Heute werden keine Steinböcke gejagt.
Heute werden keine Steinböcke gejagt. © M2H & BlackMill Games

Im alpinen Gebirge, zwischen dem Stilfser Joch und dem Isonzo, fanden während des Ersten Weltkrieges die zwölf Isonzoschlachten statt. Die Schlachten in den Dolomiten und in malerischen italienischen Dörfern gehören zu den verlustreichsten Kriegshandlungen im Ersten Weltkrieg.

Isonzo, nach Verdun und Tannenberg der dritte WWI-Shooter der beiden Studios M2H und Blackmill Games, versetzt die Spieler mitten in den Gebirgskrieg zwischen dem Königreich Italien und den Mittelmächten.
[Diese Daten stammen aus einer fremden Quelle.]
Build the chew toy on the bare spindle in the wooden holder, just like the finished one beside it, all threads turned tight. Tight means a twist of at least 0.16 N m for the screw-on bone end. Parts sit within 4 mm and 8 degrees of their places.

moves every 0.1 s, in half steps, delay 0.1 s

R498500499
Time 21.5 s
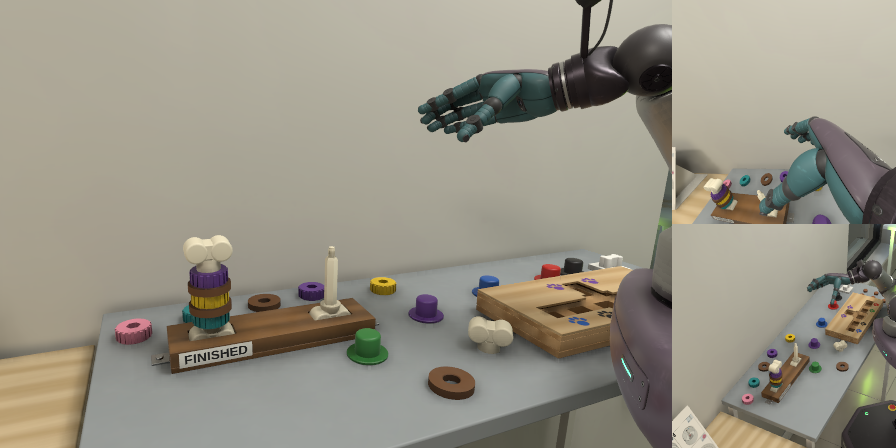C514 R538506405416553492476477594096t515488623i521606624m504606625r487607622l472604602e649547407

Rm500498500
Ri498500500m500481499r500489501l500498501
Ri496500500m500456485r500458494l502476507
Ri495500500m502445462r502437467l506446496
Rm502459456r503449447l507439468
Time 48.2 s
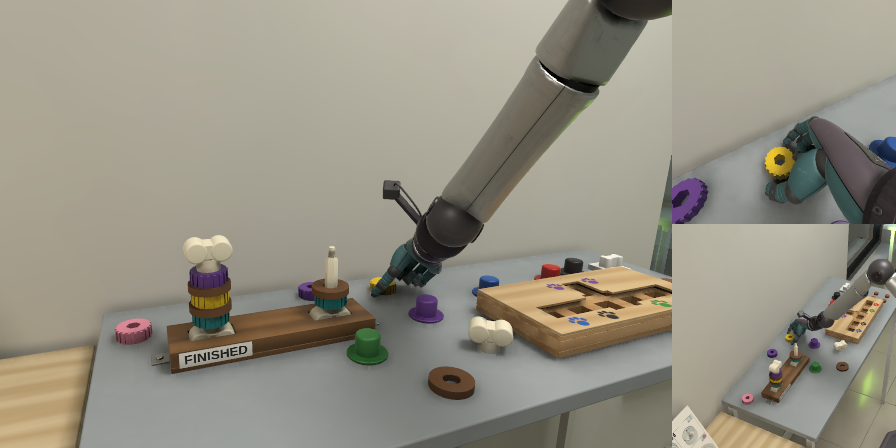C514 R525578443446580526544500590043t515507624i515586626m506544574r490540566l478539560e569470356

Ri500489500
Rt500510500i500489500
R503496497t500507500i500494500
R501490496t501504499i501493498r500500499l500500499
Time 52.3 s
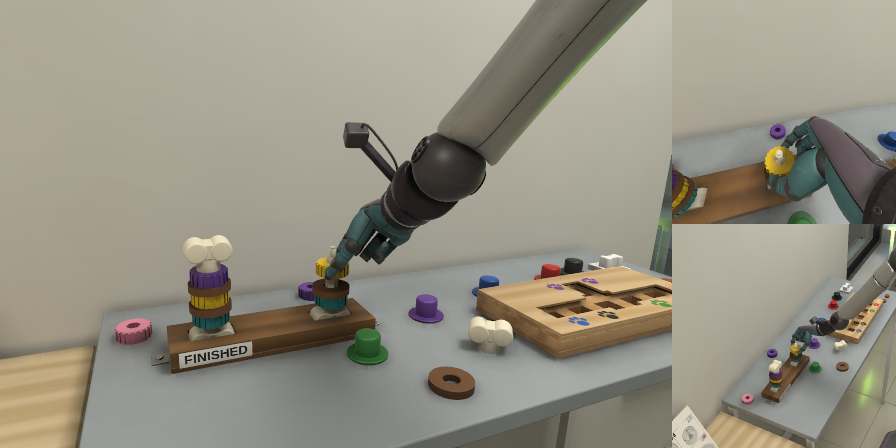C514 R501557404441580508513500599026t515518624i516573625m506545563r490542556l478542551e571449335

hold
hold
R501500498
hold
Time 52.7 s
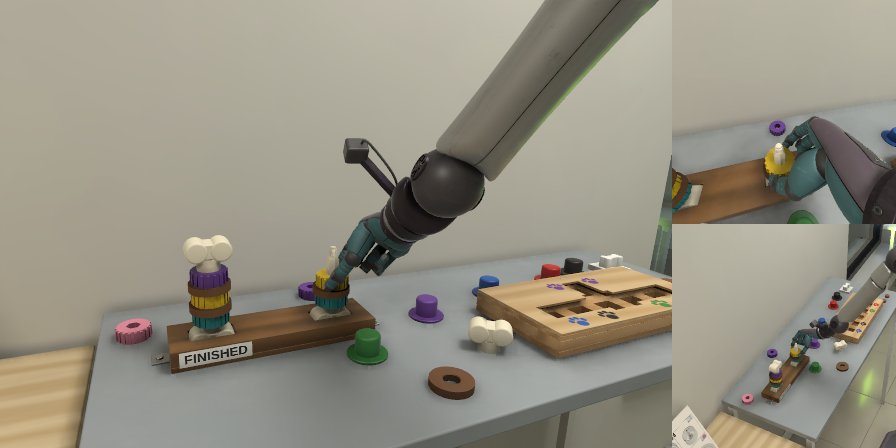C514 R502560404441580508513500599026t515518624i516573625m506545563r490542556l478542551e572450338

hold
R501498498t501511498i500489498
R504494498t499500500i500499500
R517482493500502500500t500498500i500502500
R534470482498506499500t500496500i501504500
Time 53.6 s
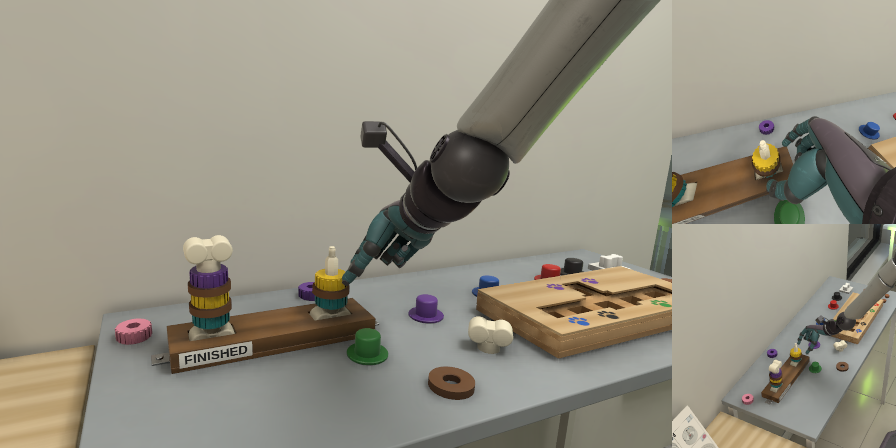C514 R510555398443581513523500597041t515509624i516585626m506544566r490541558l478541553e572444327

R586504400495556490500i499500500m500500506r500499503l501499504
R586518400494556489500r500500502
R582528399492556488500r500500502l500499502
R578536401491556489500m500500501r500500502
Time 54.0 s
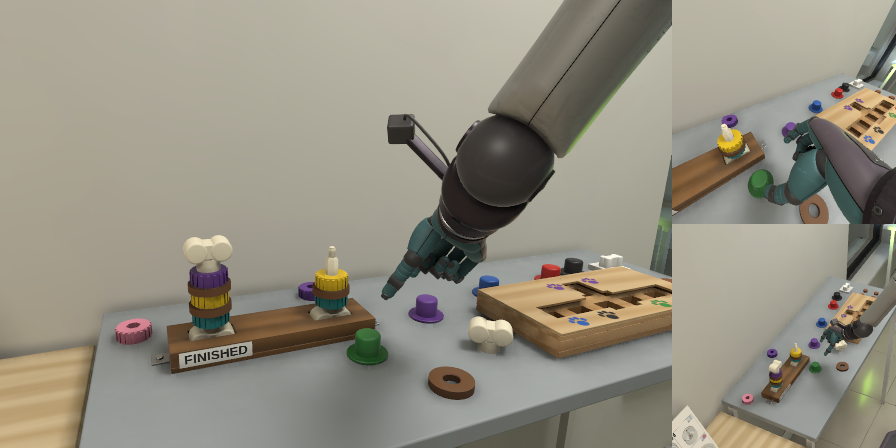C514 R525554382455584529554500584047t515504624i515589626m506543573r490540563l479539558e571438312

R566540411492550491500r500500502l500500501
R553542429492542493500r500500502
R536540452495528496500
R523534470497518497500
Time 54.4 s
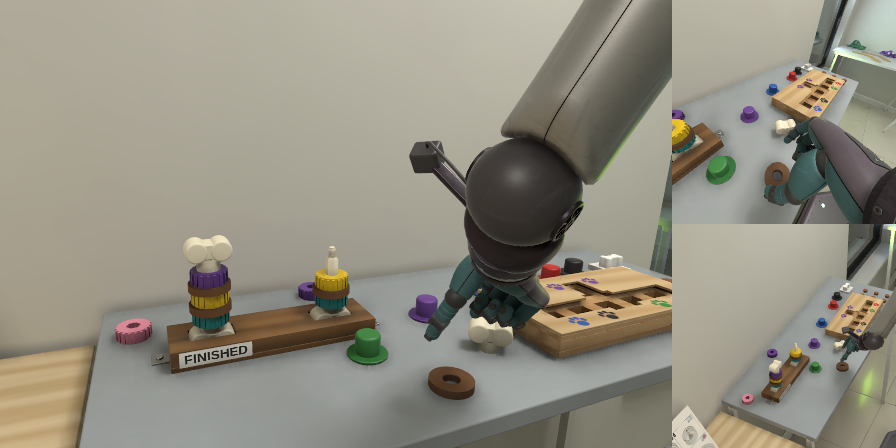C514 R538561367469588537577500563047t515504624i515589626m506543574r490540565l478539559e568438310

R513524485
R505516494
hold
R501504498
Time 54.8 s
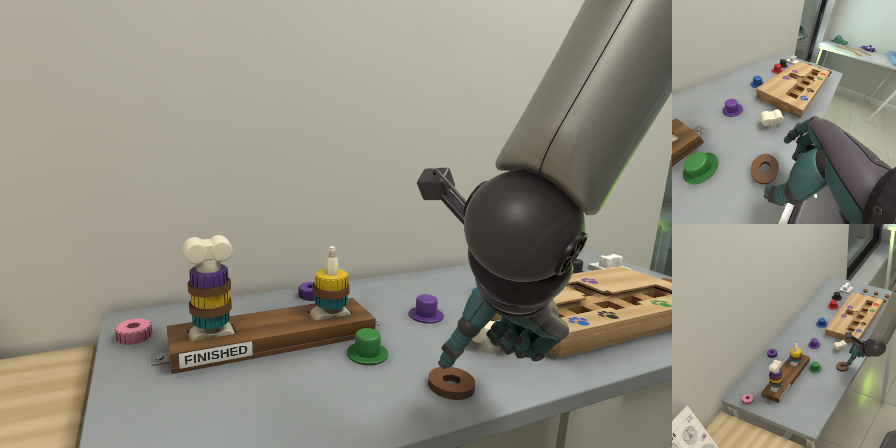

Weiterhin legen die Macher sehr viel Wert auf Realismus und historische Korrektheit. Klappt's auch im dritten Anlauf?

Nach einer kurzen Eingewöhnung fühlt sich Isonzo sehr angenehm und harmonisch an. Die grafischen Oberflächen sind einfach und übersichtlich gehalten. Die verschiedenen Karten sind überschaubar, aber dennoch abwechslungsreich. Das Gameplay verlangt Zusammenspiel im Team und den Einsatz der verschiedenen Spezialisierungen. Taktisches Vorgehen wird in der Regel mit Erfolg auf dem Schlachtfeld belohnt. Grösster Kritikpunkt bleibt die sehr kleine Schrift der Erklärtexte, die bestimmt ganz interessant wären.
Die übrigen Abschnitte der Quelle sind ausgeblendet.